Less dynamic connectivity between the basal ganglia and the cortex is associated with greater fatigue in MS patients, independent of disability status. Within patients, lower dynamics of these connections could relate to lower efficiency and increased fatigue. Increased dynamics in non-fatigued patients compared to healthy controls might represent a network organization that protects against fatigue or signal early network dysfunction.

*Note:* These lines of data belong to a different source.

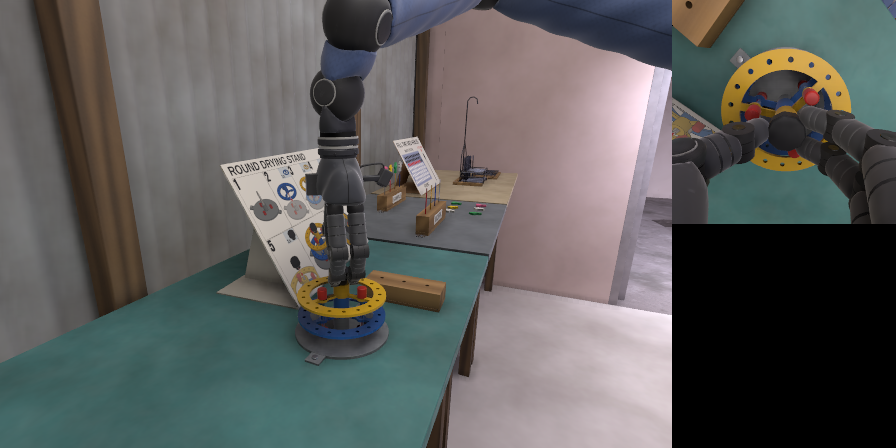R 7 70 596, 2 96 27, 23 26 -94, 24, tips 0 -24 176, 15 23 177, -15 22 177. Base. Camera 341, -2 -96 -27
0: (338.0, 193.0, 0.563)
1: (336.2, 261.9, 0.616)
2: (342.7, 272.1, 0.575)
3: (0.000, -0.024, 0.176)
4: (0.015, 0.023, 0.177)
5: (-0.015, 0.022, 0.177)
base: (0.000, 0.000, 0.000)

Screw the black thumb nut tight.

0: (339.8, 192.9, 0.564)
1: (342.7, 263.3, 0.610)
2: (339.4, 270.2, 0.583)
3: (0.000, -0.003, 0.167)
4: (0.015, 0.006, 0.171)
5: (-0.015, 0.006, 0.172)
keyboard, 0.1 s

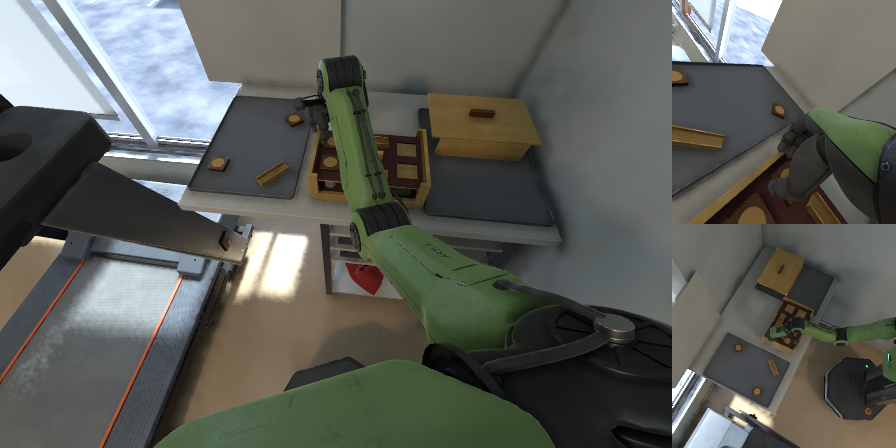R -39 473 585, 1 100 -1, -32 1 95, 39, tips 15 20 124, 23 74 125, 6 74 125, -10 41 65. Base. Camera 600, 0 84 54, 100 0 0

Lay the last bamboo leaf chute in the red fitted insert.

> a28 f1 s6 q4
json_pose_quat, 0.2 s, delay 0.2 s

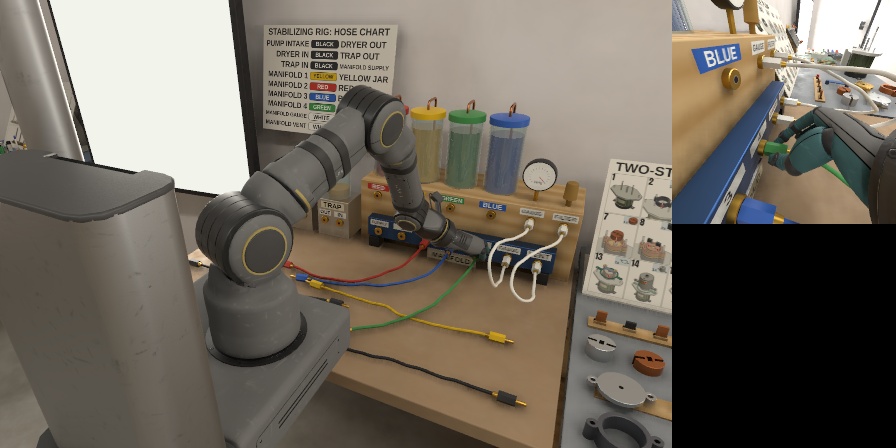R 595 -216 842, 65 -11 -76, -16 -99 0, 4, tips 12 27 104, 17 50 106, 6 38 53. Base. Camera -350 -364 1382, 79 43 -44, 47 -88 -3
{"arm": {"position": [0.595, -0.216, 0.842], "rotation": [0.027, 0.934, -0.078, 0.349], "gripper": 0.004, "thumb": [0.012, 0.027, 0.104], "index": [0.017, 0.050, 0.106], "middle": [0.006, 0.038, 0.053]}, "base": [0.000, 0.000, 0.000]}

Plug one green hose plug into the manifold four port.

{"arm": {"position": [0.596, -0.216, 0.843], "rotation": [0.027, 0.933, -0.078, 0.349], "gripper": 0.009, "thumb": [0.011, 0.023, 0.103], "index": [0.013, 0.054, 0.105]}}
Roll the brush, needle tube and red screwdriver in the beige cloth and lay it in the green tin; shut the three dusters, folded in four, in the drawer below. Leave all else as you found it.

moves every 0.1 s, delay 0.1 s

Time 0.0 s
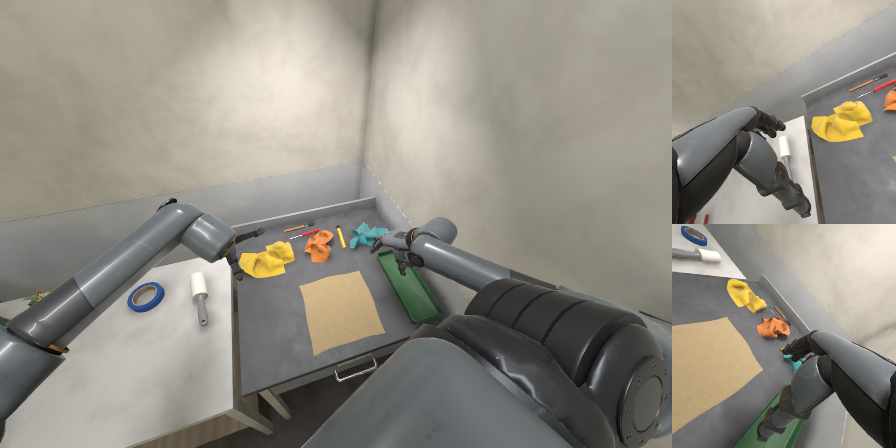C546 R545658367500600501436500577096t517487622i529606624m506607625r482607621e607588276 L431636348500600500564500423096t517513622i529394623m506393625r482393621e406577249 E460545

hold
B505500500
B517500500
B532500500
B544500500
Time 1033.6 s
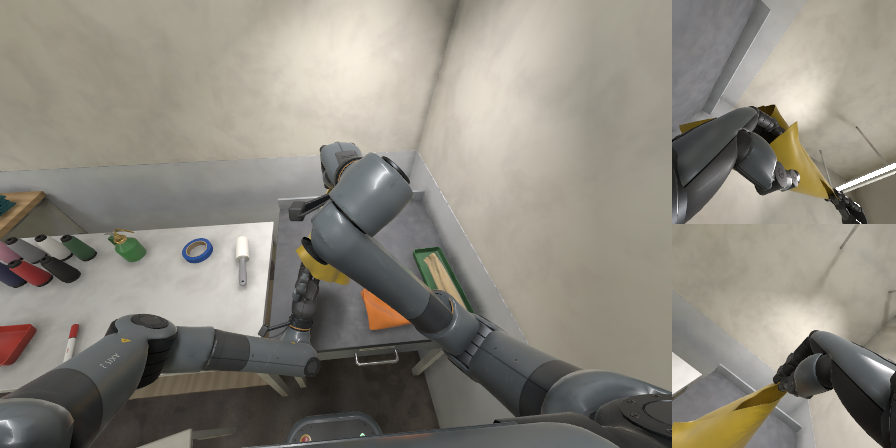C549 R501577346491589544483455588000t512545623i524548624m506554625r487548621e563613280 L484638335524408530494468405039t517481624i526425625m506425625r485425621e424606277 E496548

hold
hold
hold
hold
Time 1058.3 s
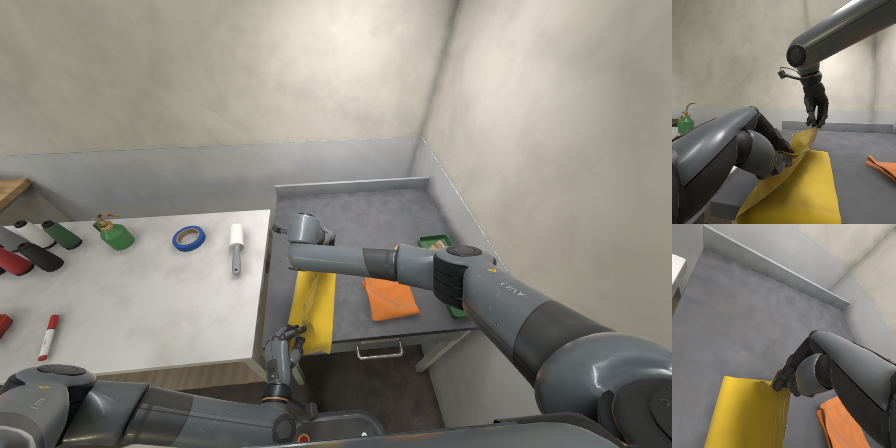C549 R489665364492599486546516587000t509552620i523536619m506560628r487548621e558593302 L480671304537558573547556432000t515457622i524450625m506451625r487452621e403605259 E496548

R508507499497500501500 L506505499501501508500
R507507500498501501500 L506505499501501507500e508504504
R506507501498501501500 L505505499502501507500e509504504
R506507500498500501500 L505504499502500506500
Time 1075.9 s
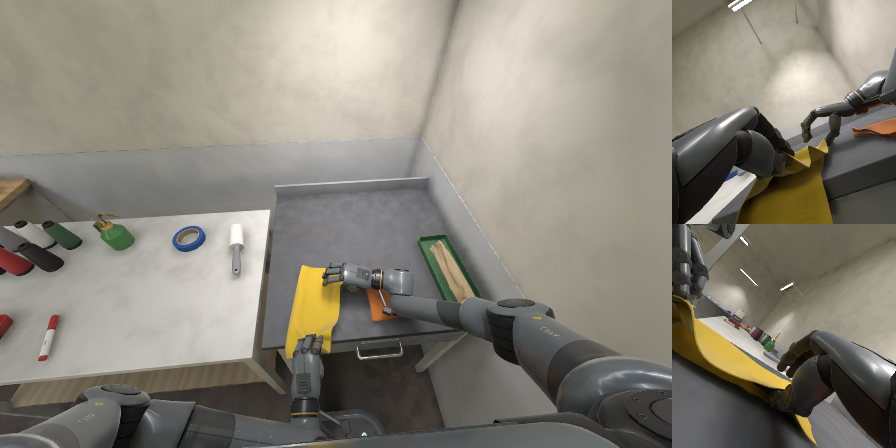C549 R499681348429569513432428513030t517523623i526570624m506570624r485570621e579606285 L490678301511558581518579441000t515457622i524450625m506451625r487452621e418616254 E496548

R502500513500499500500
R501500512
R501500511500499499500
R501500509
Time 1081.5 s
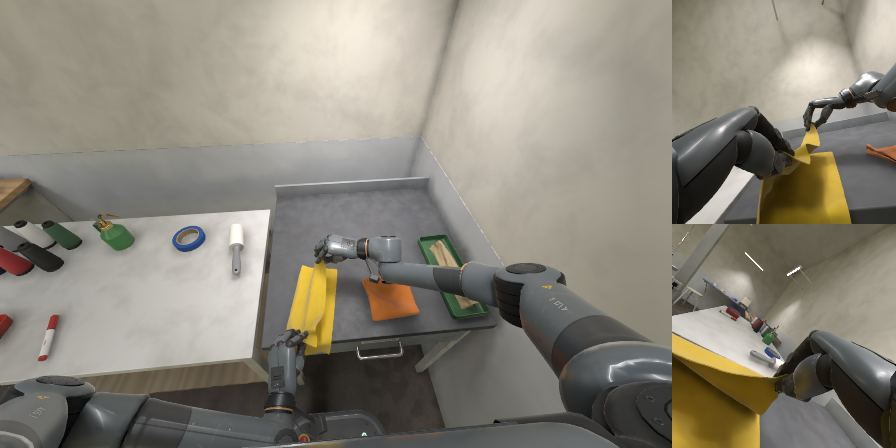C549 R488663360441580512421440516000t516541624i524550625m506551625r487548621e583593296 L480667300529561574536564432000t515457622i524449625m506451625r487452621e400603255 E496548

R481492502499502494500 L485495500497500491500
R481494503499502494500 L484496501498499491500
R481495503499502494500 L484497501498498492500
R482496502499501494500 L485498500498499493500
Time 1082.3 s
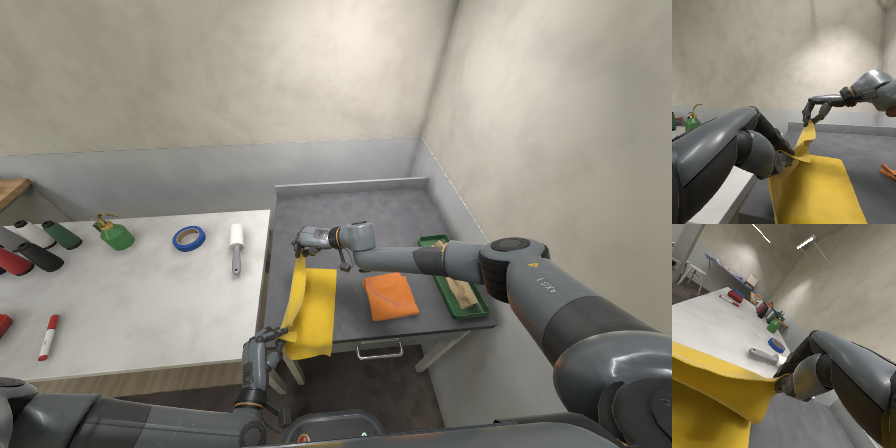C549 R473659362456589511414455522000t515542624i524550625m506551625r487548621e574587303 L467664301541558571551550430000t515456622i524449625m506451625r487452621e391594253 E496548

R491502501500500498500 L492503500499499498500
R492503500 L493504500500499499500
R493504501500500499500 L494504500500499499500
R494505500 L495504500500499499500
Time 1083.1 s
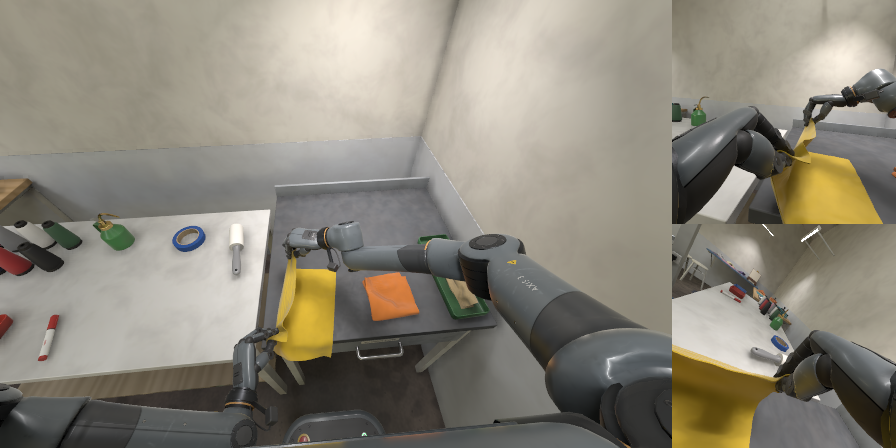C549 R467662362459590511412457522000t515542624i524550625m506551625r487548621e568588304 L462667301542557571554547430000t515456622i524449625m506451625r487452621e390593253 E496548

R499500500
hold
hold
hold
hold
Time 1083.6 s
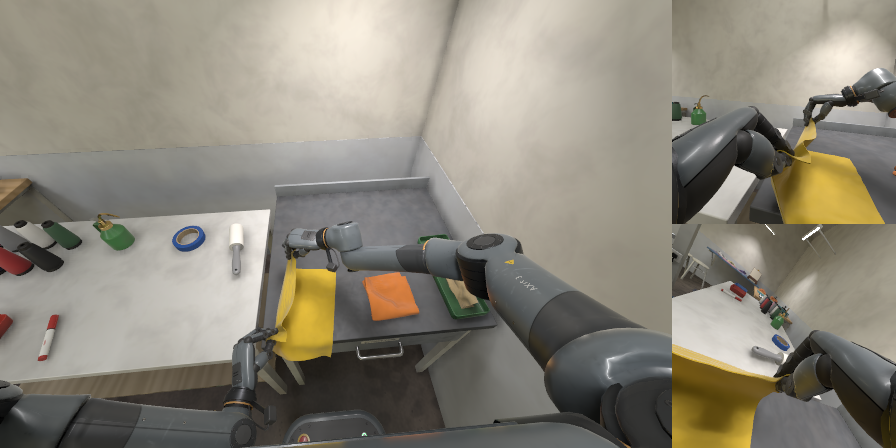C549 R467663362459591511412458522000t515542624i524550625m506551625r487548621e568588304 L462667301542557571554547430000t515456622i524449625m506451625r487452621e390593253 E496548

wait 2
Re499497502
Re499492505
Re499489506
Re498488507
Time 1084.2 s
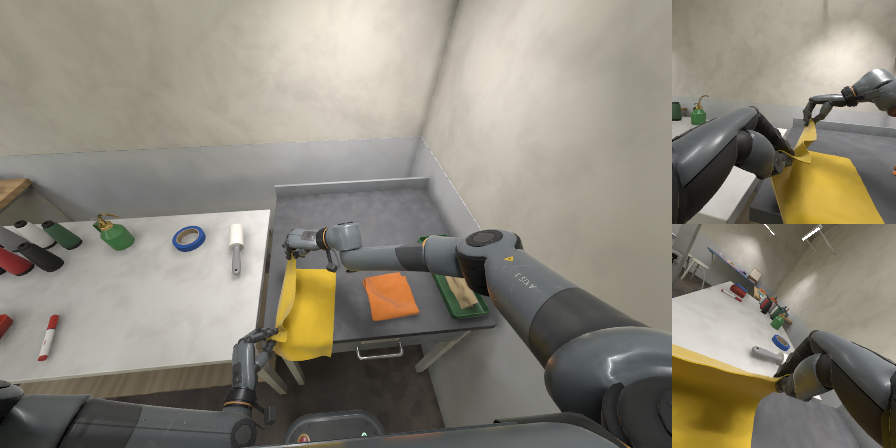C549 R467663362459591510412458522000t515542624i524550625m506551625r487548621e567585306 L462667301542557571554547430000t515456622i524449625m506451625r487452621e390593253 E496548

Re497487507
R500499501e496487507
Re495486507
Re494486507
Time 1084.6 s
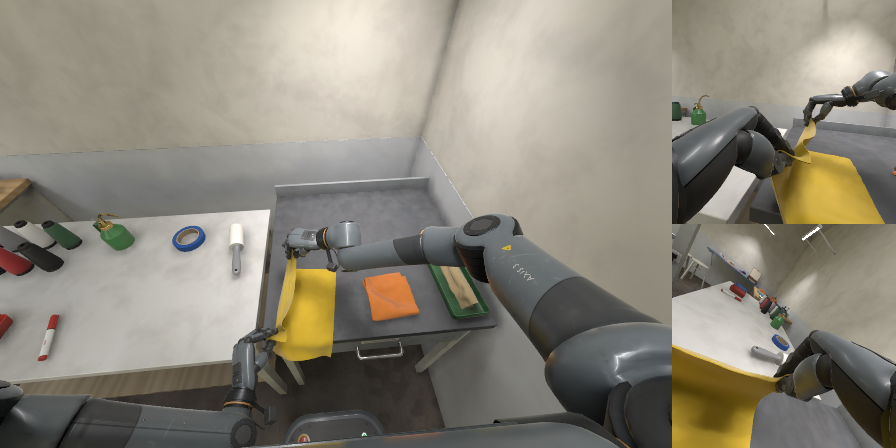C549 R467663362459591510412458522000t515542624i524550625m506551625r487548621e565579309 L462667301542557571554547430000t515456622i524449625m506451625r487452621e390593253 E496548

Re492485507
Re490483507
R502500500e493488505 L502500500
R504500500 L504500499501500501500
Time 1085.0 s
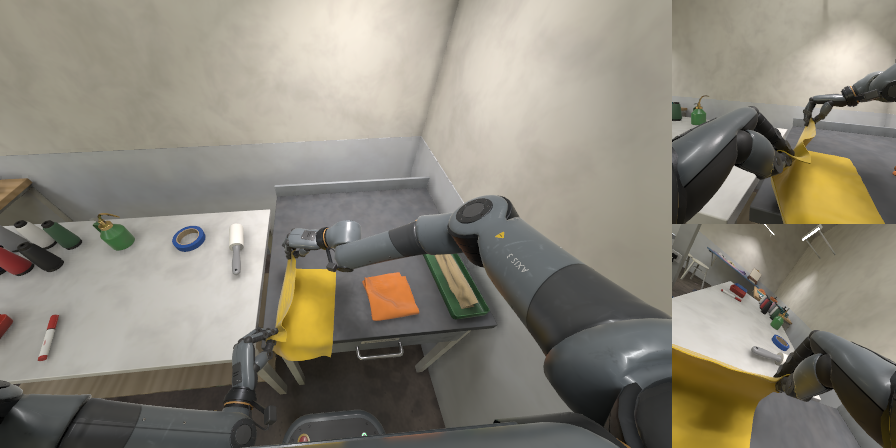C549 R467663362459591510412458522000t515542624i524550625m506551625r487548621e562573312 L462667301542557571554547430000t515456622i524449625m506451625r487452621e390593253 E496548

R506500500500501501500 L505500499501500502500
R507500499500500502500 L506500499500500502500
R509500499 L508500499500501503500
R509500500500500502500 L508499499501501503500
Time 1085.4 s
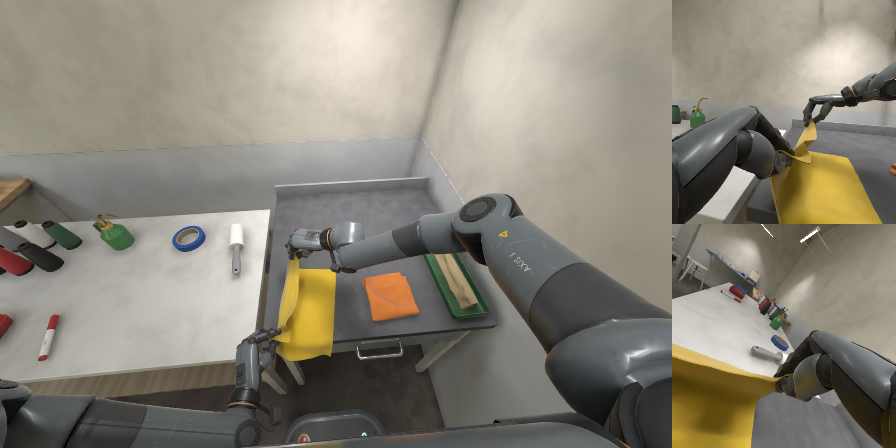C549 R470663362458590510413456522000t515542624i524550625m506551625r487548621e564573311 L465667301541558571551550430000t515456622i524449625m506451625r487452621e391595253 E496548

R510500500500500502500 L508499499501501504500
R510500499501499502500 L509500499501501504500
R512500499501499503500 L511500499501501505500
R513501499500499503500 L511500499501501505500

超过 80%的多发性硬化症 (MS) 患者会出现疲劳症状。MS 相关的疲劳仅部分由结构(病变和萎缩)和功能(大脑激活和常规静息态功能连接)大脑特性解释。
研究 MS 患者动态功能连接 (dFC) 与疲劳之间的关系,并将其与常用的临床和 MRI 参数进行比较。
在 35 例复发缓解型 MS 患者(年龄:42.83 岁,女性/男性:20/15,疾病持续时间:11 年)和 19 名健康对照者(HCs)(年龄:41.38 岁,女性/男性:11/8)中,在基线和 6 个月随访时使用 CIS-20r 问卷测量疲劳。所有受试者均在基线时进行结构和静息态功能 MRI 检查。计算全局静息态功能连接 (sFC) 和动态功能连接 (dFC)。通过在窗口之间计算总和差异 (diff) 和变异系数 (cv) 来评估 dFC。此外,还估计了与 MS 患者疲劳相关的区域之间的区域连接(即基底神经节和默认模式网络 (DMN) 的区域:内侧前额叶、后扣带和楔前叶皮质)。采用逐步选择法进行分层回归分析,以确定基线时疲劳的最重要相关因素。由于研究的探索性质,结果未经过多次检验校正。
患者在基线时比 HCs 更疲劳(p=0.001),在随访时更疲劳(p=0.002),且患者的疲劳随时间稳定(p=0.213)。与 HCs 相比,患者的基线全局 dFC 显著更高,但基底神经节-DMN dFC 没有差异。在患者基线疲劳的回归模型中,基底神经节-DMN dFC-cv(标准化β= -0.353)在 EDSS 之外解释了 12.5%的额外方差(p=0.032)。事后分析显示,与健康对照组相比,非疲劳患者的基底神经节-DMN dFC-cv 更高(p=0.013),而疲劳患者和健康对照组的基底神经节-DMN dFC 相似。
基底神经节与皮质之间的连接动态性降低与 MS 患者的疲劳程度增加有关,与残疾状况无关。在患者中,这些连接的动态性降低可能与效率降低和疲劳增加有关。与健康对照组相比,非疲劳患者的连接动态性增加可能代表一种网络组织,可预防疲劳或提示早期网络功能障碍。